A quanto dice: «Sono stati chiamati i vigili per fare presente la situazione ma non si è visto nessuno». Risponde la comandante della polizia locale Liliana Rovaldi: «Fuori da ogni polemica, ma mi sembra molto strano che non sia intervenuto nessuno alla chiamata del cittadino, anche perché abbiamo gli agenti appiedati che sono operativi e che pattugliano la zona quotidianamente e con professionalità». I residenti raccontano che queste bande «vengono qui a bivaccare, bevono, fumano e sporcano ovunque. Inoltre sono arroganti e rispondono male se gli fai notare che non si comportano bene». Le foto scattate l’altro pomeriggio mostrano il disastro che combinano. La questione non è nuova in zona tanto che anche a luglio dell’anno scorso alcune persone avevano denunciato il lancio di bottiglie, il danneggiamento dei gradoni e gli schiamazzi notturni. Da più di un anno vengono qui e si divertono a seminare il caos, a cantare a squarciagola fino a notte fonda, fumando spinelli, ubriacandosi e battendo i pugni sulla pensilina dell’autorimessa. I ragazzini terribili, che hanno distrutto tutto quel che c’era da distruggere, nonostante le molte segnalazioni continuano ad essere l’incubo dei residenti di via “Degrado Square”. Questo il nome con cui era stata ribattezzata la zona alla fine di febbraio, quando alcune persone del quartiere avevano esposto dei manifesti di protesta. Grosse lenzuola bianche con su scritto: «Via baby gang, no polizia, no sindaco, no controllo, no telecamere». 

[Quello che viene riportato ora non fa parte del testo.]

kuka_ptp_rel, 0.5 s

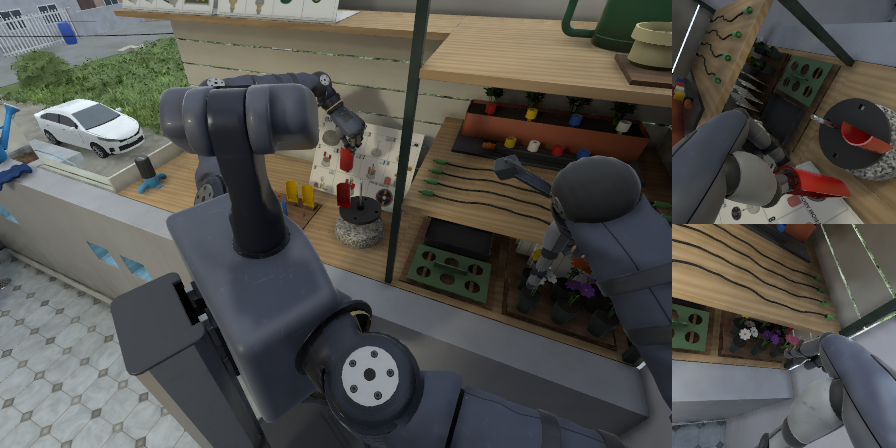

I ragazzi in via San Pietro e via San Cataldo qui spadroneggiano: «Sono grupponi di venti ragazzi - dice il signor Ezio, un residente che si batte per il decoro urbano - e scorrazzano notte e giorno». Solo poche settimane fa era stato immortalato un ragazzo a torso nudo che dormiva ubriaco sulle scalette in pieno giorno. «Pajola is here» scrive qualche vandalo con la bomboletta spray nera sui muri esterni delle case che si trovano vicino ai giardinetti di via Matteotti. E, in effetti, qui di “pagliole”, o sigarette in italiano, se ne trovano a bizzeffe con i mozziconi lasciati a terra e tra le aiuole. Intanto si chiede una «maggiore attenzione da parte delle forze dell’ordine». Nel 2019, quando il sindaco aveva inaugurato lo studentato Buon Pastore, aveva descritto via Scosciacavalli come il cuore della città. Oggi però quell’immagine idilliaca è molto distante dalla realtà, con addirittura le cassette delle lettere dei palazzi piene di scritte e scarabocchi dei writers incivili.

L’assessore alle Manutenzioni Stefano Foresi precisa che: «Tra le 94 telecamere nel piano del Comune in centro ci sono anche quelle in zona San Pietro». Ad oggi, però, ai residenti non risulterebbe ancora alcuna spycam a monitorare e i responsabili di queste azioni restano impuniti. La speranza è che coloro che commettono gesti simili ne paghino le conseguenze. Com’è successo per i vandali che avevano distrutto il ponte di legno a Collemarino (in quel caso pagarono i genitori) o per i due 15enni individuati sulla spiaggia che a maggio avevano preso a calci l’ascensore di Palombina Nuova.